OK, to put it another way, looking at the system design as a whole. Now I tried this a long time ago and bought a great big book called "The linux programming interface" but was told that i was wasting my time with that. What I did gather from it is that there are several mechanisms for different programs to communicate (ports/sockets and more). So at what level of complexity do I divide my system up into multiple programs so that each can be written in whatever language best suits that or will the complexity of getting things to talk to each other outweigh the total development unless it is a seriously complicated system?
There is no generic answer, merely a range of possibilities based on the task and your experience.
Having multiple people, or companies, or geographic distribution sometimes indicates sensible boundaries. Those boundaries may, or may not, be boundaries between different languages.
Timing, especially allowable latency between event and response, can indicate boundaries.
Sometimes there is a natural conceptual boundary. For example, given an language neutral comms mechanism, an event could be generated in one language and consumed in another. (Major benefit: also allows easy unit testing upwards and downwards).
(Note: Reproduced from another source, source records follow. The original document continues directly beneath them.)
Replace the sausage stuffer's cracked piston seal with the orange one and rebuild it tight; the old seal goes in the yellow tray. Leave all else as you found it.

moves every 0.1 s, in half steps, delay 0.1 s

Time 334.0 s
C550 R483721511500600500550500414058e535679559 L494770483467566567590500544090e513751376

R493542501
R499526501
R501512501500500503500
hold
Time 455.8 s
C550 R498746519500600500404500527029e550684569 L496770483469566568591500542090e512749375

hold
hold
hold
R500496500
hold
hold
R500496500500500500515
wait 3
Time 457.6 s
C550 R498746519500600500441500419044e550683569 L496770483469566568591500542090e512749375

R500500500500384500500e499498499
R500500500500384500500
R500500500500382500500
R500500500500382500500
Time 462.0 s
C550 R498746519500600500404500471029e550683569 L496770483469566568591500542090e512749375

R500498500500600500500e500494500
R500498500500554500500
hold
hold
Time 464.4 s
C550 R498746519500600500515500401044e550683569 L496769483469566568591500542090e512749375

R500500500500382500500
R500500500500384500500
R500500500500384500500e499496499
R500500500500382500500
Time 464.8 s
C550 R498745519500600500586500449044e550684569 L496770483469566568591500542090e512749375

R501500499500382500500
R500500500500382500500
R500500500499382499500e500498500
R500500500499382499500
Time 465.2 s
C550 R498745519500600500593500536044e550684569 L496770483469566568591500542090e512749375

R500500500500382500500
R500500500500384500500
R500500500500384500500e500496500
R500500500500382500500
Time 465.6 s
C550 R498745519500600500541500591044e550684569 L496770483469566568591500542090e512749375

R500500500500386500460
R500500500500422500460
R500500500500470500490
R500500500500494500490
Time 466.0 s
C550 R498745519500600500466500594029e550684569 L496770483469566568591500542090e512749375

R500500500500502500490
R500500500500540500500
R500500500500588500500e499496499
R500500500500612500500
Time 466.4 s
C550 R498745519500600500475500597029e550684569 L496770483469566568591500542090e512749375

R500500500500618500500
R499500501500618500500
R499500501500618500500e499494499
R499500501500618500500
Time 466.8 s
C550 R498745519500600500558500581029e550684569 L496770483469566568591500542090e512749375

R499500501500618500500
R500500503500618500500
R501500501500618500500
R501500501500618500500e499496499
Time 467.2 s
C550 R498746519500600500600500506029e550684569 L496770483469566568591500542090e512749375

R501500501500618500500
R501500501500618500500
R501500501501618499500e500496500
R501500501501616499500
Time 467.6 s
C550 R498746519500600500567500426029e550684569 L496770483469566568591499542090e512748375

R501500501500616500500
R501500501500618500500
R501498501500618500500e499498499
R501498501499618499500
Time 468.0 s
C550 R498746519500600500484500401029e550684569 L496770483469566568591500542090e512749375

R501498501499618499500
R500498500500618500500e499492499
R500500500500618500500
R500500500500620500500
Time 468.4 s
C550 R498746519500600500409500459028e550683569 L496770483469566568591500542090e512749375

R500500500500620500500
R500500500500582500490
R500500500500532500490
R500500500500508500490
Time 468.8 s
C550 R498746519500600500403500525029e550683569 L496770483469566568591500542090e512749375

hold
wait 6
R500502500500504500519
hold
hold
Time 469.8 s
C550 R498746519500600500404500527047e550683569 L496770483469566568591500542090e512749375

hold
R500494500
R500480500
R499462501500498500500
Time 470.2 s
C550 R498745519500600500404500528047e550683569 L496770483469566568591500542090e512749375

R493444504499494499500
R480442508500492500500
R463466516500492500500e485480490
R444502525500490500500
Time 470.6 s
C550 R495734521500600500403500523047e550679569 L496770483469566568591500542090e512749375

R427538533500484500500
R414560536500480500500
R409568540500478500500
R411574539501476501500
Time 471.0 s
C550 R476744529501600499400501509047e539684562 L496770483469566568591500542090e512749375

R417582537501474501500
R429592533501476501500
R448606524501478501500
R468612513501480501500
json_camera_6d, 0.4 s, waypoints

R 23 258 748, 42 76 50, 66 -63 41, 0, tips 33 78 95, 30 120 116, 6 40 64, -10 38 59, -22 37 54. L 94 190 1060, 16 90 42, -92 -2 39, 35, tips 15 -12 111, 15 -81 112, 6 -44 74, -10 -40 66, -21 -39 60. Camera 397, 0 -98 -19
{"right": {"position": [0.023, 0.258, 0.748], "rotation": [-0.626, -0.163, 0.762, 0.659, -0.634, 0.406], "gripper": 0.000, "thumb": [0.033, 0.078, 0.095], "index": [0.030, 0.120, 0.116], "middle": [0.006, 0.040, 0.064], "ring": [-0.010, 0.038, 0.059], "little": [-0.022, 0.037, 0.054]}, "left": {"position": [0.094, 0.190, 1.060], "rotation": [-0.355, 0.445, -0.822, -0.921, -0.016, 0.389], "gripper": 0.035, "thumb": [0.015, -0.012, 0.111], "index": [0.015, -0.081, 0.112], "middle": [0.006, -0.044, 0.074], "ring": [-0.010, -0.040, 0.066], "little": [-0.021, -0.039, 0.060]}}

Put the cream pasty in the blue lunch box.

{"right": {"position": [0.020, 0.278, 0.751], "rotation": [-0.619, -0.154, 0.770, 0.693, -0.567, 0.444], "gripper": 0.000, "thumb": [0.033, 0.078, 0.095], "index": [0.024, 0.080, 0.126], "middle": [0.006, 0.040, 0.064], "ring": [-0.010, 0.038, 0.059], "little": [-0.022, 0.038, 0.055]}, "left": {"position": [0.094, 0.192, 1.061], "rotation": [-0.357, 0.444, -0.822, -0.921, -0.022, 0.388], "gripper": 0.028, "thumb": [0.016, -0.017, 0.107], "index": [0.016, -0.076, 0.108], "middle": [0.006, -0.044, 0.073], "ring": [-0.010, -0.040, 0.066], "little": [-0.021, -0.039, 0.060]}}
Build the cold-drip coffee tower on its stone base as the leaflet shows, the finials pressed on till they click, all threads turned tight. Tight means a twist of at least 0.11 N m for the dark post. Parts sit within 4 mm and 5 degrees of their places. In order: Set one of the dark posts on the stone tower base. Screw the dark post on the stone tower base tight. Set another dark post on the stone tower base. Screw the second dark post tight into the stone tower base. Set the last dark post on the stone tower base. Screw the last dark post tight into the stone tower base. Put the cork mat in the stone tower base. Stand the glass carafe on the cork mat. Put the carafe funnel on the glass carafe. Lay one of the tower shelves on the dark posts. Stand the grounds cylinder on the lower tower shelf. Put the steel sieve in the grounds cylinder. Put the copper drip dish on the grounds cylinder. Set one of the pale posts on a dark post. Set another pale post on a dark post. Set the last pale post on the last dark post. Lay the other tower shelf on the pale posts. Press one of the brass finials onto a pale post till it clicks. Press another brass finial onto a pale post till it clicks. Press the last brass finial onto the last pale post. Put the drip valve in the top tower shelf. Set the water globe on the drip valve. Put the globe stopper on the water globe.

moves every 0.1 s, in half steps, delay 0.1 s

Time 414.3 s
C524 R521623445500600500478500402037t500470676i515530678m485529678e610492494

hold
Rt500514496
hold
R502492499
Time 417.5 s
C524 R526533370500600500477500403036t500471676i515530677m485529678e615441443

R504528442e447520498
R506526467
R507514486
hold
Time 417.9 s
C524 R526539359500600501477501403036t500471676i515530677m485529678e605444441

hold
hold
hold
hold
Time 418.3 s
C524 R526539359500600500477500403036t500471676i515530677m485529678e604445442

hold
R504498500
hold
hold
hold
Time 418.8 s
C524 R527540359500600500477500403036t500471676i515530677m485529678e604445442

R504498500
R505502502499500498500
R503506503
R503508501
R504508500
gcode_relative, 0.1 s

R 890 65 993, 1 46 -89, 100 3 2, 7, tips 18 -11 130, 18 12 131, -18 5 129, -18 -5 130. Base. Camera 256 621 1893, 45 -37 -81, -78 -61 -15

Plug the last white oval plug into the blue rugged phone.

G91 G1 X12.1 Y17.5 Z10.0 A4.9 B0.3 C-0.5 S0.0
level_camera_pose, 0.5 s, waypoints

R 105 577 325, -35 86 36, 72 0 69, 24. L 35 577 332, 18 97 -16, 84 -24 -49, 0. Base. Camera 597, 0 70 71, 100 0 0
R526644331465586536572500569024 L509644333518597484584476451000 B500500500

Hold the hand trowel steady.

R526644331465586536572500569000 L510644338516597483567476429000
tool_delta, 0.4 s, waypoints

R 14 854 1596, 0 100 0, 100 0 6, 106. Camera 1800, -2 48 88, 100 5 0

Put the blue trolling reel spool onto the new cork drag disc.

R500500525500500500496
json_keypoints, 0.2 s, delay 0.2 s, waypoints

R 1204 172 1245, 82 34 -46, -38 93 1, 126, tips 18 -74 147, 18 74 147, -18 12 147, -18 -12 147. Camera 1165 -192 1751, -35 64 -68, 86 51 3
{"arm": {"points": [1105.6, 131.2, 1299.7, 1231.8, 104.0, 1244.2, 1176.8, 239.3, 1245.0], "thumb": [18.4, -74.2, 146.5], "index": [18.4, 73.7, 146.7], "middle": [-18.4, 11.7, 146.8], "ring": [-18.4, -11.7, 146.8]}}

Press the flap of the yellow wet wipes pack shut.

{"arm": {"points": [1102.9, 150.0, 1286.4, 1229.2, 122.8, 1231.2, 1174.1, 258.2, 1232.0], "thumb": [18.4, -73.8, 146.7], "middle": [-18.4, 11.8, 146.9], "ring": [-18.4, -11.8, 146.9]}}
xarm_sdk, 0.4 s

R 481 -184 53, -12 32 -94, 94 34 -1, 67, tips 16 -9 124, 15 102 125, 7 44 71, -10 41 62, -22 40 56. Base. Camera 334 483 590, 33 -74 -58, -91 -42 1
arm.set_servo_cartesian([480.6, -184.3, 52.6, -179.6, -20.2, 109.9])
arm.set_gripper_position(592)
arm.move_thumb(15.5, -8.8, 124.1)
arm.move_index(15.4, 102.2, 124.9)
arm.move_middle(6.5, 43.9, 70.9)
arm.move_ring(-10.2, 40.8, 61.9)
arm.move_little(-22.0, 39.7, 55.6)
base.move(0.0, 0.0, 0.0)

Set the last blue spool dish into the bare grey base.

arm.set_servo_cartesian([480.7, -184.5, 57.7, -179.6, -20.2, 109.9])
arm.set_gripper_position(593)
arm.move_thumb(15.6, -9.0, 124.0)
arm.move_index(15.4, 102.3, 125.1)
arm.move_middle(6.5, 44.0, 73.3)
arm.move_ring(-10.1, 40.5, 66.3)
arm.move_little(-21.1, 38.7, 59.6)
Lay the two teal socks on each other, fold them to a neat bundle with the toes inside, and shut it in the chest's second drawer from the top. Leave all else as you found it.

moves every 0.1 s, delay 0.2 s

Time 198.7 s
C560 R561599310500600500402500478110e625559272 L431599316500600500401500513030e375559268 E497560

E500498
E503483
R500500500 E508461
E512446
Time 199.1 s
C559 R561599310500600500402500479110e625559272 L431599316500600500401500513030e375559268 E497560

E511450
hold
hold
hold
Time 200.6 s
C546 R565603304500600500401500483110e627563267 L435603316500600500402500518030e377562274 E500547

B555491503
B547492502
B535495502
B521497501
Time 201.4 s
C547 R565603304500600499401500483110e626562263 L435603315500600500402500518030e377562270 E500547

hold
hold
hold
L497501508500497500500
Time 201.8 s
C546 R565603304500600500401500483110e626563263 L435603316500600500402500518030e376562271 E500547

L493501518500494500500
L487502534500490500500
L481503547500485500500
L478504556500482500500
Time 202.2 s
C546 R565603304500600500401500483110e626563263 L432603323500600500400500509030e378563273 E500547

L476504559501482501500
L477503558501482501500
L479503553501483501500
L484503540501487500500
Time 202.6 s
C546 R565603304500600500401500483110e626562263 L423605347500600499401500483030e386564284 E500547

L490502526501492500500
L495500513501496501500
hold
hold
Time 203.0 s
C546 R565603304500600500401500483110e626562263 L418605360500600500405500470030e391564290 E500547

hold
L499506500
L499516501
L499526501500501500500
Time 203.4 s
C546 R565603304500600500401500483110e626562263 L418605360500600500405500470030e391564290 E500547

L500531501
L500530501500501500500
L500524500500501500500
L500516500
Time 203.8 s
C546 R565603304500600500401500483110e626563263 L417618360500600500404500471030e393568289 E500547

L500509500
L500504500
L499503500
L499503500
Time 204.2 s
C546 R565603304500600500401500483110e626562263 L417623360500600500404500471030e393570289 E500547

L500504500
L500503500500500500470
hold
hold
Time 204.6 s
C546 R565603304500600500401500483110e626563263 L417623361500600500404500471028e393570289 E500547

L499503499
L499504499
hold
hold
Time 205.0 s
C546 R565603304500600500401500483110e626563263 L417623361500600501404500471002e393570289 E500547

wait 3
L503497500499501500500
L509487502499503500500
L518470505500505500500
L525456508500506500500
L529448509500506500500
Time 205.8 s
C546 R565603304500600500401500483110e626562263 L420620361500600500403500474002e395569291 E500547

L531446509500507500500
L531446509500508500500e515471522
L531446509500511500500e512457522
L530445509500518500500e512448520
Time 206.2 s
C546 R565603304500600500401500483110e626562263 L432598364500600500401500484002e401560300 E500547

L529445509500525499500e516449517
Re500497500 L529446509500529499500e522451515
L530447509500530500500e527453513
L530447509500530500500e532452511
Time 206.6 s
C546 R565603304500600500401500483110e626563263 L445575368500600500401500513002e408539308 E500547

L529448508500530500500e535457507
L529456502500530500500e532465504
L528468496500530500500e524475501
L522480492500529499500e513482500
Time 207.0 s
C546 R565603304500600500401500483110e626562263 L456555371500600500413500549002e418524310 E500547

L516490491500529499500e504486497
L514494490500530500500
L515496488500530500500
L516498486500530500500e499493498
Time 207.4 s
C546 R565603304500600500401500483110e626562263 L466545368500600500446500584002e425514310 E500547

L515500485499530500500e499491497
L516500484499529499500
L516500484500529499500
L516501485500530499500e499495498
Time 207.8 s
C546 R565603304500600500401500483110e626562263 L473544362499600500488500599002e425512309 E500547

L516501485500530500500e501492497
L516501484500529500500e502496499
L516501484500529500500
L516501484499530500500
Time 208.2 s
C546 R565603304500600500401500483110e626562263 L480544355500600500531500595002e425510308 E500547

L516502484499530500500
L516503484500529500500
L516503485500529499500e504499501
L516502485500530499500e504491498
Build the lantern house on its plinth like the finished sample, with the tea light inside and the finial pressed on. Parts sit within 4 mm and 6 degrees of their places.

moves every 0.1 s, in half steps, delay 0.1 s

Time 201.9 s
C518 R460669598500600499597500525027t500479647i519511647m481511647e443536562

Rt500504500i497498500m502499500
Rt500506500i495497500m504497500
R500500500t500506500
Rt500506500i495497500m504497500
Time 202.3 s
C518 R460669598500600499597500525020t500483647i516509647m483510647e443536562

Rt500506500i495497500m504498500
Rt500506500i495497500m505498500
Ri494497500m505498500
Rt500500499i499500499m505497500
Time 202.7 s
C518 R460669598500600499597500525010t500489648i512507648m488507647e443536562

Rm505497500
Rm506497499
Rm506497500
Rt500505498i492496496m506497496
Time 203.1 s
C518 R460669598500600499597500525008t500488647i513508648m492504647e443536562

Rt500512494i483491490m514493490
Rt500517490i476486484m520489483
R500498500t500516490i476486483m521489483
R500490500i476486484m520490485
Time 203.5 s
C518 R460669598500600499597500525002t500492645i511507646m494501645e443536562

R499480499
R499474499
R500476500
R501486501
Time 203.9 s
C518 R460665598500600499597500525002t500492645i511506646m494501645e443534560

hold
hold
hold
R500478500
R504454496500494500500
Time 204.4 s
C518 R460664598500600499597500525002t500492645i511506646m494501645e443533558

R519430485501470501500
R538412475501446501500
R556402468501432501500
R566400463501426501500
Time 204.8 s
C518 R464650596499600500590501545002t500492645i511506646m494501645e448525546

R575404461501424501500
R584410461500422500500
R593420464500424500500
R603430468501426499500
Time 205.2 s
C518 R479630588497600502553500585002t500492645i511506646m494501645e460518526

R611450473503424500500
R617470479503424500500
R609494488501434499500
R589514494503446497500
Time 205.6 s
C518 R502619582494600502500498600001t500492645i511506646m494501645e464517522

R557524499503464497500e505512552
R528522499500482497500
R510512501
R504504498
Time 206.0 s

Sometimes design concepts are better expressed in one language than another, e.g. complex interacting constraints or statistical processing, or deductive inferencing.
Sometimes it would take longer to reimplement a subset of the application functionality in one language than another.
The application specification is never written in a computer language. Informal English plus domain-specific terminology and concepts is often used. A good design enables those terms and concepts to be directly visible at the top level of the implementation. That tends to push that level to be expressed in a high level language. Where some of the implementation cannot be done in that language, drop to a lower level language for small specific parts of functionality.
So, start by stating non-technical project boundaries, application domain conceptual boundaries, implementation conceptual boundaries, timing boundaries, testability boundaries. Then decide.